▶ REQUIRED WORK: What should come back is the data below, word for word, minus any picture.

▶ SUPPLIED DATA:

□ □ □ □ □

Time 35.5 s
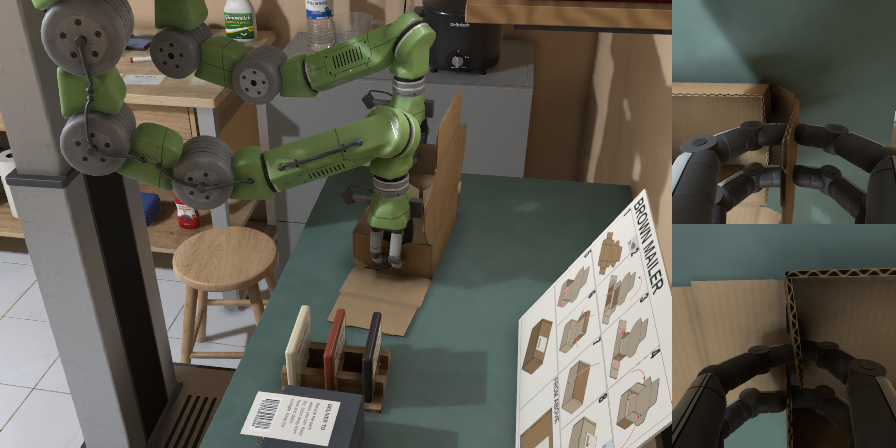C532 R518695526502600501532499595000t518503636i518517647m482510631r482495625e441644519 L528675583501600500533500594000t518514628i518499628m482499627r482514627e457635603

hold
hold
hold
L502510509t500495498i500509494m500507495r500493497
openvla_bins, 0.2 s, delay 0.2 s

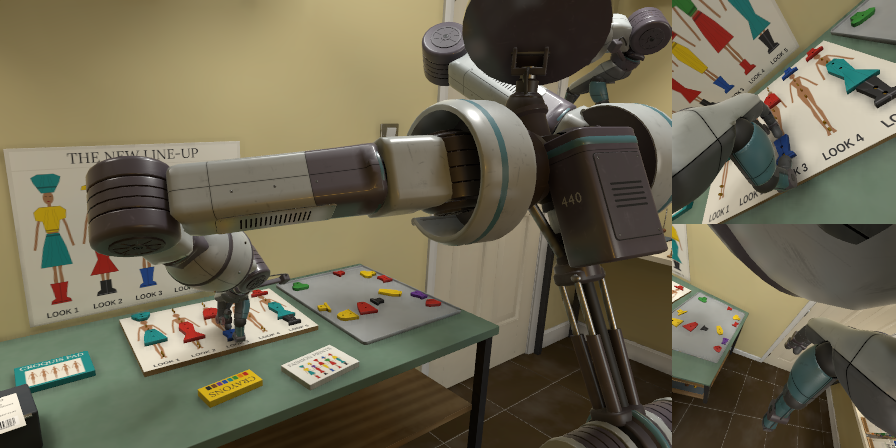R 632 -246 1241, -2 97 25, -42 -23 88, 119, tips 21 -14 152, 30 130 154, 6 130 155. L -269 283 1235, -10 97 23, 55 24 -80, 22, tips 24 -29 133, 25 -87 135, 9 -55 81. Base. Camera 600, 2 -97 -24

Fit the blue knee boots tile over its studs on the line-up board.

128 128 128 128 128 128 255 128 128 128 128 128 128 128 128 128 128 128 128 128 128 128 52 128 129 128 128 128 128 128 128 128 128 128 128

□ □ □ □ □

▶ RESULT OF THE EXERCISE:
Time 35.5 s
C532 R518695526502600501532499595000t518503636i518517647m482510631r482495625e441644519 L528675583501600500533500594000t518514628i518499628m482499627r482514627e457635603

hold
hold
hold
L502510509t500495498i500509494m500507495r500493497
openvla_bins, 0.2 s, delay 0.2 s

R 632 -246 1241, -2 97 25, -42 -23 88, 119, tips 21 -14 152, 30 130 154, 6 130 155. L -269 283 1235, -10 97 23, 55 24 -80, 22, tips 24 -29 133, 25 -87 135, 9 -55 81. Base. Camera 600, 2 -97 -24

Fit the blue knee boots tile over its studs on the line-up board.

128 128 128 128 128 128 255 128 128 128 128 128 128 128 128 128 128 128 128 128 128 128 52 128 129 128 128 128 128 128 128 128 128 128 128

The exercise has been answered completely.